Месяц спустя моя жена Алике решила вернуться во Францию, несмотря на статус евреев, несмотря на жестокие меры, предпринятые против моих родителей. Опасаясь, что она попадет в ловушку, я долго противился ее возвращению. С ее стороны это был акт мужества, так как она полностью брала на себя ответственность, как никто другой зная всю серьезность риска. Я должен был ее встретить у испанской границы, и мне следовало учесть, что в ее сознании французы стали пособниками немцев и, стало быть, нашими врагами. Она не могла понять, почему я «сохраняю иллюзию», почему не вижу, насколько отчаянной была ситуация. К счастью, два случая, происшедших с нами во время нашего возвращения, показали, что я все-таки был не совсем неправ.
Нас остановил жандарм и потребовал предъявить документы на машину и мои водительские права. От этой проверки мы не ожидали ничего хорошего и с тревогой смотрели, как служитель порядка проверяет наши документы. Вдруг он сказал:
— Большая честь для меня встретить члена семьи, такой знаменитой и уважаемой…
От нашей тревоги не осталось и следа, мы с Алике улыбнулись ему тепло и приветливо.
В тот же день, через несколько часов после этой встречи, мы остановились перекусить в маленьком ресторанчике при гостинице, никто на нас не обратил внимания и не заметил нашего прихода; и гости, и хозяева, собравшись в углу зала, слушали новости «Лондонского радио». Это был один из тех редких моментов в моей жизни, когда я с радостью готов был ждать сколь угодно долго, когда мне подадут еду!

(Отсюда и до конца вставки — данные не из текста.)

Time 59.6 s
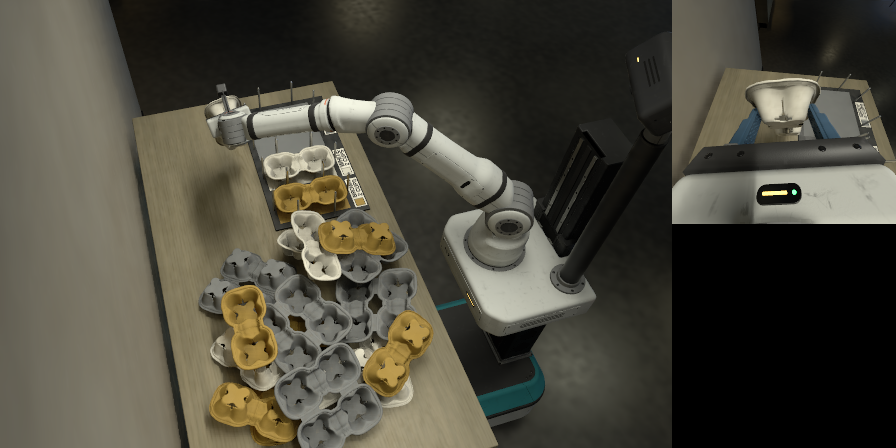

В действительности неоккупированная зона была Францией в миниатюре, и мало что изменилось в привычках ее жителей и в их отношениях друг к другу. Все разделяли одни и те же трудности, и это в каком-то смысле всех сплачивало, поражение делало всех братьями по несчастью. Коллаборационизм не ощущался как реальность — до тех пор, пока немцев не было рядом.
Движение Сопротивления еще действовало в глубоком подполье, и население заметило его только после вторжения немцев в Россию и еще более — после высадки американцев в Северной Африке, когда немцы уже оккупировали всю страну.

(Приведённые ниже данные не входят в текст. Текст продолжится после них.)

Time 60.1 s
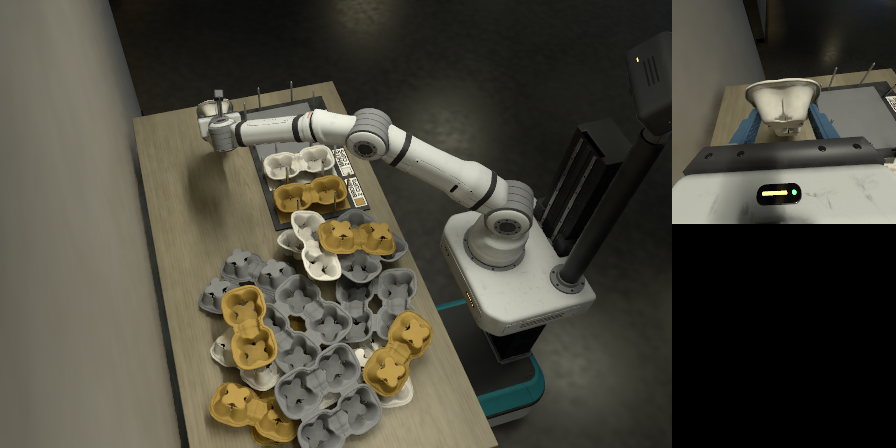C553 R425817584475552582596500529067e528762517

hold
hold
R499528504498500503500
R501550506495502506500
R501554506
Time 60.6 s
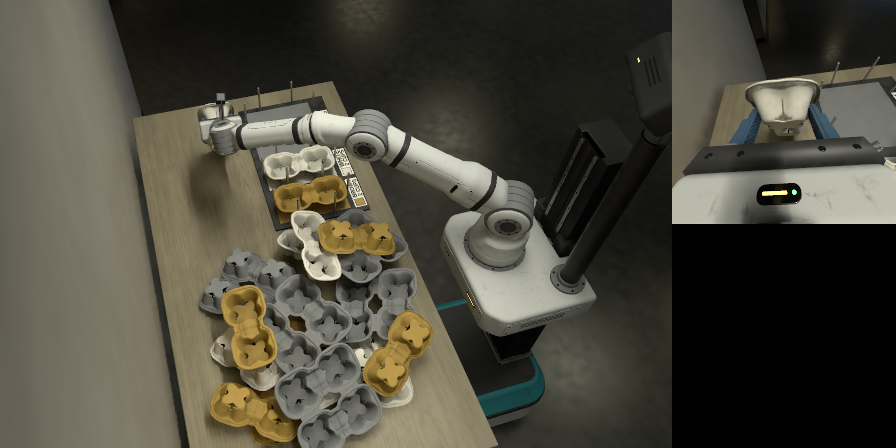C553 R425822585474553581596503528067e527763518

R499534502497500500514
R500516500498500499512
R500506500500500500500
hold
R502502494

Я не встречал никого, кто бы осмелился показать, что он на стороне немцев. Однако не все французы были того же мнения. Они делились на тех, кто видел одно лишь поражение и не далее того, и тех, кто возлагал все свои надежды на Англию, на далекую и почти неправдоподобную победу.

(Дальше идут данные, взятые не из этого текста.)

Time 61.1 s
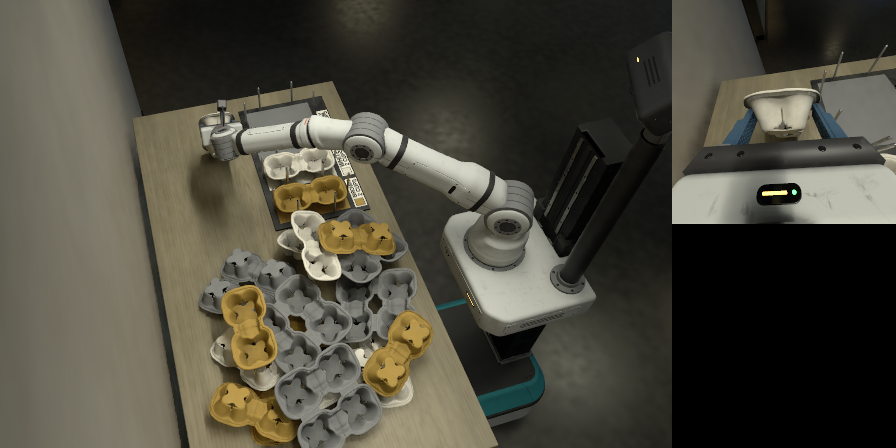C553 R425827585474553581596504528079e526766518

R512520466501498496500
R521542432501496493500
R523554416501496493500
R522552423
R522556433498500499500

* * *Моим первым демаршем было отправиться в Виши, для встречи с каким-нибудь ответственным чиновником, чтобы не оставить все семьи наших бывших служащих на произвол судьбы, поскольку они не имели никаких средств, кроме пенсий, которые им добровольно отчисляли мой отец, мои дяди или банк. Мой собеседник под конец переговоров согласился продолжать выплачивать те же суммы из банковских авуаров, конфискованных государством.